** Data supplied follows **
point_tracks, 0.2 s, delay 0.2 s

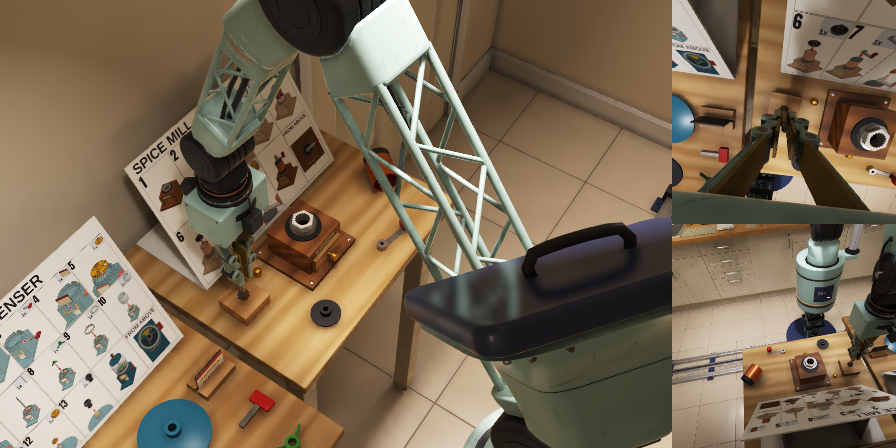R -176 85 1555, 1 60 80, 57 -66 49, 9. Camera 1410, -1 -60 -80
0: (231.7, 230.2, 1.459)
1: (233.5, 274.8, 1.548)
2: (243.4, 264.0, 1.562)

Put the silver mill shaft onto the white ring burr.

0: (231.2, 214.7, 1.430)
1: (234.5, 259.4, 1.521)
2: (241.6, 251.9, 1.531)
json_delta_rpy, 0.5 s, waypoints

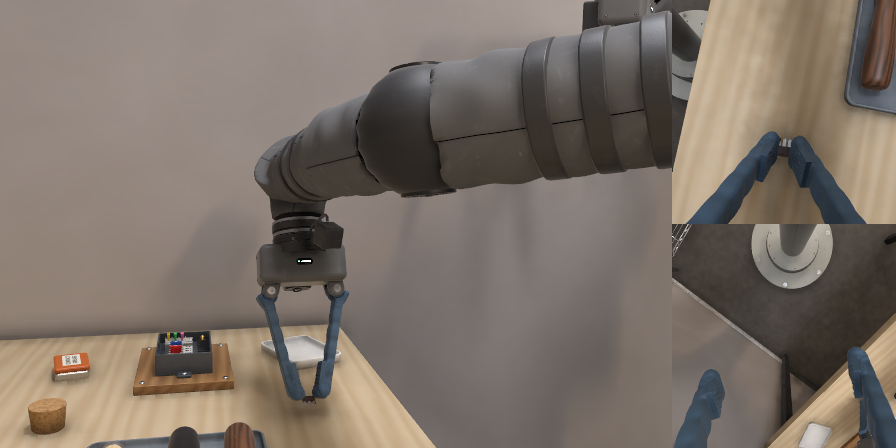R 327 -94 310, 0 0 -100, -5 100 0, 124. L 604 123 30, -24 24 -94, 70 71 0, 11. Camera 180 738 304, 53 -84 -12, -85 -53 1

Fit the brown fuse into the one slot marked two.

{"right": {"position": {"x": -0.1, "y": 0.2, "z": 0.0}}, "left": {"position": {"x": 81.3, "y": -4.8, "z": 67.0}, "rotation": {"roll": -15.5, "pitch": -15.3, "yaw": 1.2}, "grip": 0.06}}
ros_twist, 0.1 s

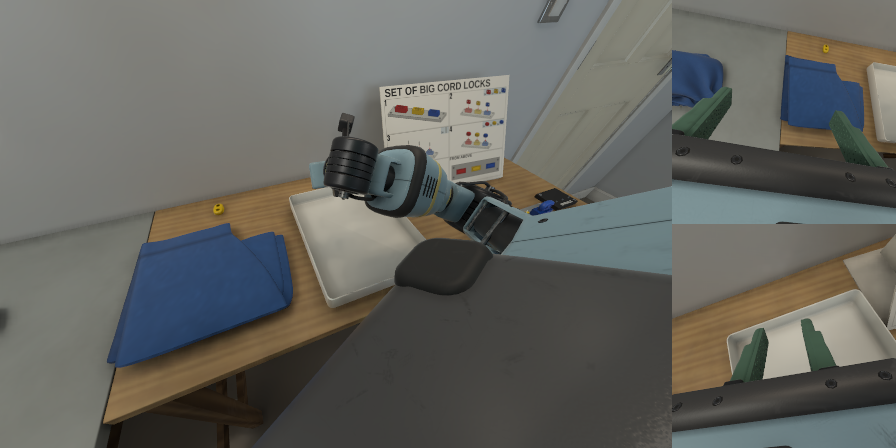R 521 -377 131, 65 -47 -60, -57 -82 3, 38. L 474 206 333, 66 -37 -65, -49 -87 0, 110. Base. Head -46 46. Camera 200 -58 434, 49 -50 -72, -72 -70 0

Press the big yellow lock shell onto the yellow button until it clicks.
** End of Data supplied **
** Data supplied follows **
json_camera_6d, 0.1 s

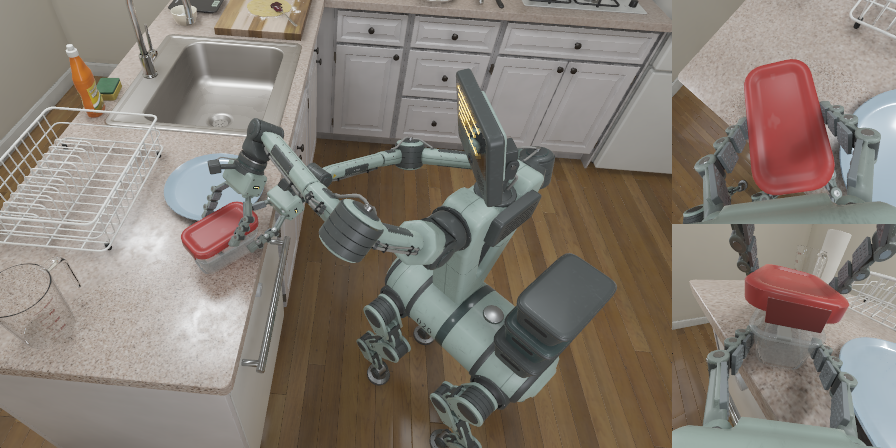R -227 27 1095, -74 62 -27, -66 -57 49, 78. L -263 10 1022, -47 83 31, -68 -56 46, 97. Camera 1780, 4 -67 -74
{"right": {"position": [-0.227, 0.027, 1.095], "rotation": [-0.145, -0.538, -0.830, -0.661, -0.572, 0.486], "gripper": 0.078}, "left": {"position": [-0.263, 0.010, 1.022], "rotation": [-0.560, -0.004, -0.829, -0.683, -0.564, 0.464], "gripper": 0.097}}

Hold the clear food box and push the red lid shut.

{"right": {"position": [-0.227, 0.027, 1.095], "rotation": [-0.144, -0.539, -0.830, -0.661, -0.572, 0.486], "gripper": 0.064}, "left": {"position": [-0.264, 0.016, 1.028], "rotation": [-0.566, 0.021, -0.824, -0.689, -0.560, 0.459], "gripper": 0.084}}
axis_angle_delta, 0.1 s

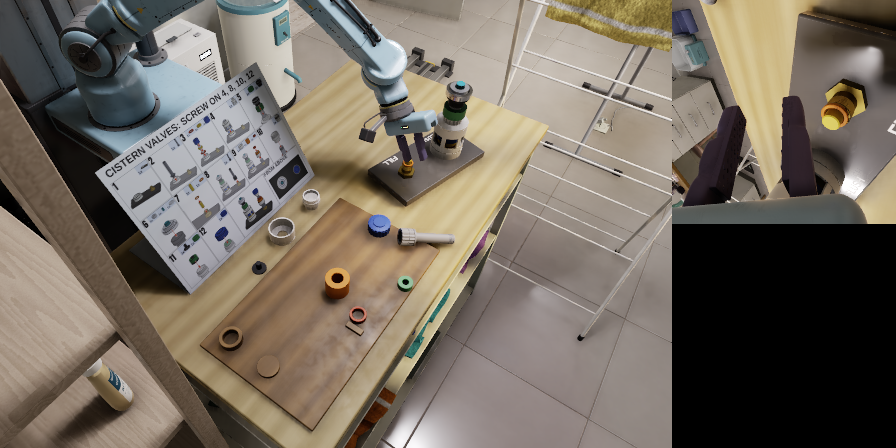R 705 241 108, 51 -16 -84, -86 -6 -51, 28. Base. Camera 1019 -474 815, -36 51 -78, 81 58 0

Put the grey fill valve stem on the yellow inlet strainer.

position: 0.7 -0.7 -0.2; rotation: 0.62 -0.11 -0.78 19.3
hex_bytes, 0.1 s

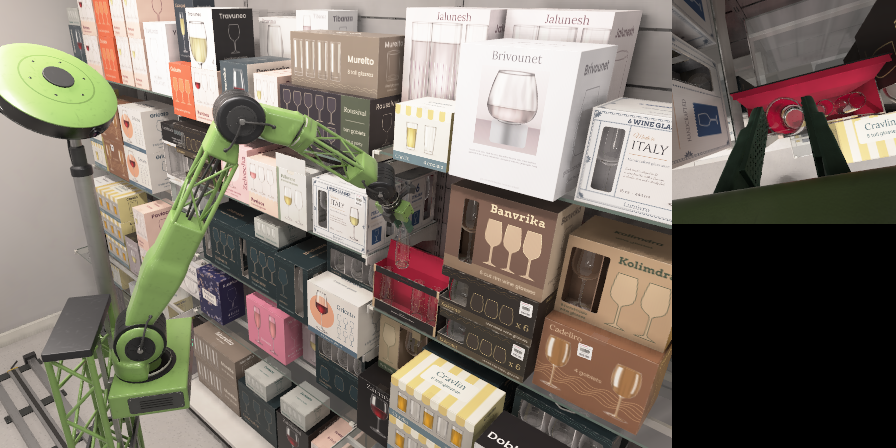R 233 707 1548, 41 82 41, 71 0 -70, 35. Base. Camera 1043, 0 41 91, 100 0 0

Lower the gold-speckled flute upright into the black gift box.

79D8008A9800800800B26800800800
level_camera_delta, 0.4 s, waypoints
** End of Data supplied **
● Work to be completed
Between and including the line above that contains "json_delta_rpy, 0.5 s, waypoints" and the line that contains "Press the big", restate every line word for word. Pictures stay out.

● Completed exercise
json_delta_rpy, 0.5 s, waypoints

R 327 -94 310, 0 0 -100, -5 100 0, 124. L 604 123 30, -24 24 -94, 70 71 0, 11. Camera 180 738 304, 53 -84 -12, -85 -53 1

Fit the brown fuse into the one slot marked two.

{"right": {"position": {"x": -0.1, "y": 0.2, "z": 0.0}}, "left": {"position": {"x": 81.3, "y": -4.8, "z": 67.0}, "rotation": {"roll": -15.5, "pitch": -15.3, "yaw": 1.2}, "grip": 0.06}}
ros_twist, 0.1 s

R 521 -377 131, 65 -47 -60, -57 -82 3, 38. L 474 206 333, 66 -37 -65, -49 -87 0, 110. Base. Head -46 46. Camera 200 -58 434, 49 -50 -72, -72 -70 0

Press the big yellow lock shell onto the yellow button until it clicks.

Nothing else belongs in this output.